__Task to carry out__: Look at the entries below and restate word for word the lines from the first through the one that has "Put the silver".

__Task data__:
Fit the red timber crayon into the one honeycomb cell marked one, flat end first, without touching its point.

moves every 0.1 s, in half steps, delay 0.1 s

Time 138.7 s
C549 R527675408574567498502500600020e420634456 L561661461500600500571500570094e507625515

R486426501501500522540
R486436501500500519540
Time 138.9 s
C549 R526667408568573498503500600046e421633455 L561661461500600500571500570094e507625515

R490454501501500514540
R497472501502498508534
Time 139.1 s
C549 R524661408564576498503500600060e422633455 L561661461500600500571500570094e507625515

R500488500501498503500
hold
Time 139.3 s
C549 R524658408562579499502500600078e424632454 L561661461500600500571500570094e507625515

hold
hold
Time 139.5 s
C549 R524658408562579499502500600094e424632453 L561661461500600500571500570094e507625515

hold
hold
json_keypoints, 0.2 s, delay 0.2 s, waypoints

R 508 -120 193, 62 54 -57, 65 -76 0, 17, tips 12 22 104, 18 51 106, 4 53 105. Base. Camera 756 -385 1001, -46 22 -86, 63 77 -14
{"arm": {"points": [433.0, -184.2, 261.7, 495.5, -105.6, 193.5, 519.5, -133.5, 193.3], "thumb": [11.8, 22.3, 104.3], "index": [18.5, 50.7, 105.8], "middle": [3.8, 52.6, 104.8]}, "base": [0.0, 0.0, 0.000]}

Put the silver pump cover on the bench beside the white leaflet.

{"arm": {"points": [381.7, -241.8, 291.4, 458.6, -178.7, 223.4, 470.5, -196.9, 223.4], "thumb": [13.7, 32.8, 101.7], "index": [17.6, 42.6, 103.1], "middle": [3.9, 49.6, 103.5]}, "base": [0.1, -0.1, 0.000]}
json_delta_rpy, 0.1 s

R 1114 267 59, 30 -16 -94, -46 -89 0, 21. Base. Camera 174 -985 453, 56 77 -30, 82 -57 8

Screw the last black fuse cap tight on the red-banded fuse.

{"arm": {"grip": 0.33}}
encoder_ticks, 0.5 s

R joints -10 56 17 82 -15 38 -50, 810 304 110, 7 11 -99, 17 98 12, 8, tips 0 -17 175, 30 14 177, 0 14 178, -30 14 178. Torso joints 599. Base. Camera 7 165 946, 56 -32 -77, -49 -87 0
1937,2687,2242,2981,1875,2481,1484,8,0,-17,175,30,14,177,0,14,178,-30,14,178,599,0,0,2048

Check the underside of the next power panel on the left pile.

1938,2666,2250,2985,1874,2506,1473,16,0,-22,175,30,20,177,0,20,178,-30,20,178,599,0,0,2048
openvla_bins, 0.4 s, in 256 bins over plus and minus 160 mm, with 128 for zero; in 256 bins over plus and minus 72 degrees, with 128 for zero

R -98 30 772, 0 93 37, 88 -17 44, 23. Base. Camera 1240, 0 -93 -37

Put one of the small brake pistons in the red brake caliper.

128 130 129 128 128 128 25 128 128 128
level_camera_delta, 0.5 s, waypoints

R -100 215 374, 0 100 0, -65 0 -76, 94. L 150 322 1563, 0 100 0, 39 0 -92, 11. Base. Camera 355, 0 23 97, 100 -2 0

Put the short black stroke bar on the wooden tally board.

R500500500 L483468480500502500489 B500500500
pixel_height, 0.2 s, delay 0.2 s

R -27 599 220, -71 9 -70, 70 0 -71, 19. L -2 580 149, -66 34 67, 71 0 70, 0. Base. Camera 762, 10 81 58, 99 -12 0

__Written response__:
Fit the red timber crayon into the one honeycomb cell marked one, flat end first, without touching its point.

moves every 0.1 s, in half steps, delay 0.1 s

Time 138.7 s
C549 R527675408574567498502500600020e420634456 L561661461500600500571500570094e507625515

R486426501501500522540
R486436501500500519540
Time 138.9 s
C549 R526667408568573498503500600046e421633455 L561661461500600500571500570094e507625515

R490454501501500514540
R497472501502498508534
Time 139.1 s
C549 R524661408564576498503500600060e422633455 L561661461500600500571500570094e507625515

R500488500501498503500
hold
Time 139.3 s
C549 R524658408562579499502500600078e424632454 L561661461500600500571500570094e507625515

hold
hold
Time 139.5 s
C549 R524658408562579499502500600094e424632453 L561661461500600500571500570094e507625515

hold
hold
json_keypoints, 0.2 s, delay 0.2 s, waypoints

R 508 -120 193, 62 54 -57, 65 -76 0, 17, tips 12 22 104, 18 51 106, 4 53 105. Base. Camera 756 -385 1001, -46 22 -86, 63 77 -14
{"arm": {"points": [433.0, -184.2, 261.7, 495.5, -105.6, 193.5, 519.5, -133.5, 193.3], "thumb": [11.8, 22.3, 104.3], "index": [18.5, 50.7, 105.8], "middle": [3.8, 52.6, 104.8]}, "base": [0.0, 0.0, 0.000]}

Put the silver pump cover on the bench beside the white leaflet.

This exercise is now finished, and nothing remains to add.